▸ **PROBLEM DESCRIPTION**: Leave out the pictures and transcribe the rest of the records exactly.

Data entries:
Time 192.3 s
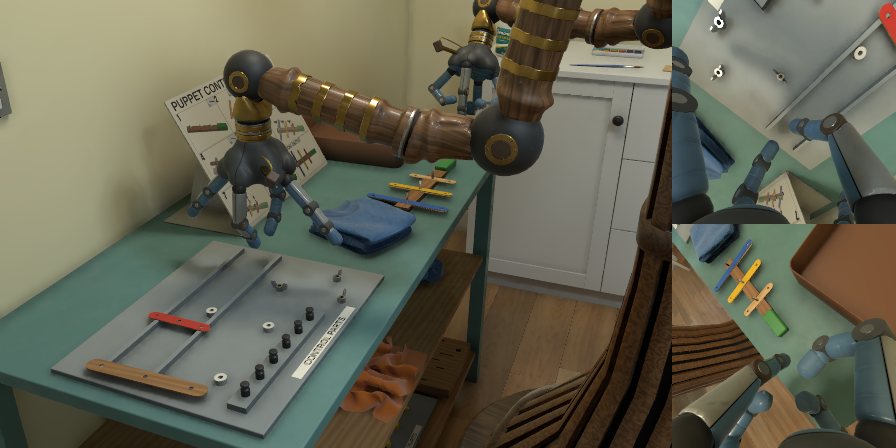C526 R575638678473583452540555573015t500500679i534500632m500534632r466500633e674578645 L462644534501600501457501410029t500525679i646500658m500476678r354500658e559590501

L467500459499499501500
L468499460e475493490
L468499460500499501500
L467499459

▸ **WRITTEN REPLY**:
Time 192.3 s
C526 R575638678473583452540555573015t500500679i534500632m500534632r466500633e674578645 L462644534501600501457501410029t500525679i646500658m500476678r354500658e559590501

L467500459499499501500
L468499460e475493490
L468499460500499501500
L467499459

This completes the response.